FlagThis

Researchers have identified critical BIOS/UEFI vulnerabilities in the Illumina iSeq 100 DNA gene sequencer. The device uses an outdated BIOS implementation with CSM mode enabled, lacking Secure Boot and standard firmware write protections. This allows attackers with system access to overwrite the firmware, potentially bricking the device or installing a persistent firmware implant. The vulnerabilities highlight significant supply chain security risks due to the re-use of commodity hardware and outdated firmware. This issue also underscores the need for stringent configuration management and integrity checking for devices handling genomic data. This shows that even devices in a non-traditional tech sector are vulnerable to attack.

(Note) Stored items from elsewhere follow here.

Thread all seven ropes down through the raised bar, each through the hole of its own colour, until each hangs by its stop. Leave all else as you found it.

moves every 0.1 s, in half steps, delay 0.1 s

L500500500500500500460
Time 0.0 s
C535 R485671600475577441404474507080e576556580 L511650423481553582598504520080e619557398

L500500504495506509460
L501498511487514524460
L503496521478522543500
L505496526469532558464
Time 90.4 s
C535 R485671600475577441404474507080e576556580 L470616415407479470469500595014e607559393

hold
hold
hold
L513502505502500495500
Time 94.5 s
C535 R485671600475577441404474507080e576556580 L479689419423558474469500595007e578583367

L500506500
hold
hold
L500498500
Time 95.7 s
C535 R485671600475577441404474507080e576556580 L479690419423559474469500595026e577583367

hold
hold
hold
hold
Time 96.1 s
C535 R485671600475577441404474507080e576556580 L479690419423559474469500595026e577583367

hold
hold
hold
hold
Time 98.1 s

A new feature called digital attestations has been released on PyPI, the Python Package Index, to bolster supply chain security for Python packages. These attestations essentially function as digital signatures, cryptographically linking packages published on PyPI to the specific source code used for their creation, thus offering stronger assurance that packages downloaded from PyPI haven’t been tampered with or injected with malicious code. This feature utilizes a mechanism that proves a trustworthy build system was used to generate and publish the package, starting with its source code on GitHub. This development significantly enhances the reliability and trust in Python package distribution by providing concrete evidence of package origin and authenticity, mitigating risks associated with malware injection or tampering within the Python ecosystem. While this feature is already available to those using the PyPI Trusted Publishers mechanism in GitHub Actions, a new API has been introduced for consumers and installers to verify published attestations, allowing for broader adoption and increased confidence in package provenance across the Python community.